Близится лето. Деревья в Париже зазеленели, как нам и мечталось минувшей зимой, но мы уже предвосхищаем скорые ожоги августовского солнца, слетающие осенью листья и оголённые ветви в декабре. Наши глаза отказываются верить в долголетие хорошей погоды, и дождь, шторм и бури кажутся нам куда естественнее спокойного сияния далёкой звезды над цветущей, мирной и погрузившейся в тишину планетой.
Рождённые в предвестье бури, мы ждём её со всем кортежем туч, громов и молний, и многие из нас – а эти строки я пишу для созданий мужественных и не боящихся крайностей – называют этот будущий и, может даже, недалёкий катаклизм Революцией.
Скажите мне, сверстники с сердцами, клокочущими верой (тогда как старцы считают вас скептиками) – где нам укрыть опалённые дневным солнцем веки, где проведём мы ночи, отданные во власть грёз и галлюцинаций?

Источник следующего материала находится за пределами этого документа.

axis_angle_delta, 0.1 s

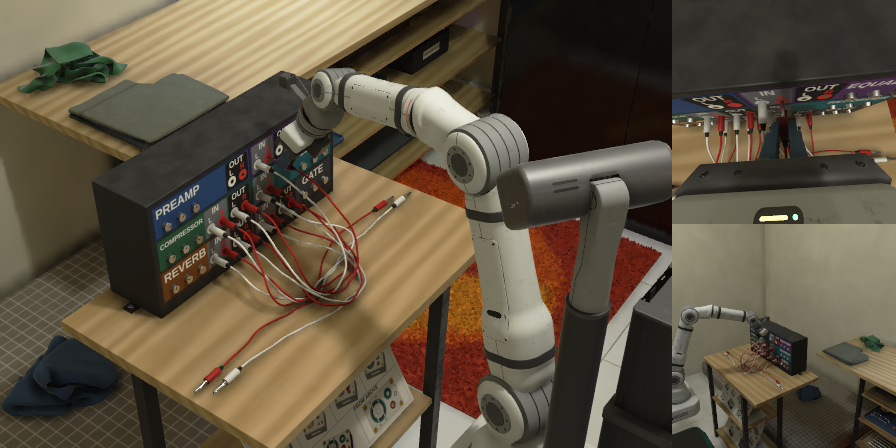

Ночь для нас зачастую – лишь бессонница, беспокойство и терзания. Кино распахивает перед нами свой мрак. Заглянем в открывшуюся нам драму. Если у героев в груди сердце, а не рубленая котлета, если предмет их страданий не оставляет равнодушными и нас, мы решительно шагнём в их мир. Если же перед нами всего лишь марионетки, мы рассмеёмся грубо и надменно, и всей прохлады ночи не хватит, чтобы остудить наши обожжённые глаза.
Тем хуже для посредственных фильмов. Придёт день, когда мы разорвём в клочья экран, позволяющий показывать одиозные и смехотворные ленты.
Ман Рэй[1], которому кино уже обязано многим и, не подчиняйся оно диктату капитала, могло бы быть обязано куда бо́льшим, сказал мне как-то, что фильмы на три четверти состоят из открываемых и закрываемых дверей и симулирования разговоров – вещей, признаем, совершенно необходимых.
С другой стороны – вы замечали, что в кино, за исключением хроники и нескольких немецких фильмов, никогда не показывают похорон? Любопытно, что с экранов изгнано изображение смерти – или любви: я говорю тут о любви самозабвенной, с её звериной жестокостью и всем, что в ней есть восхитительного и дикого, – или гильотины (что как раз пошло бы на пользу некоторым из наших милых соотечественников; те уразумели бы, насколько законным порой бывает лишение жизни себе подобных) – но зато можно сколько угодно хлопать дверьми или шевелить губами в мнимой беседе.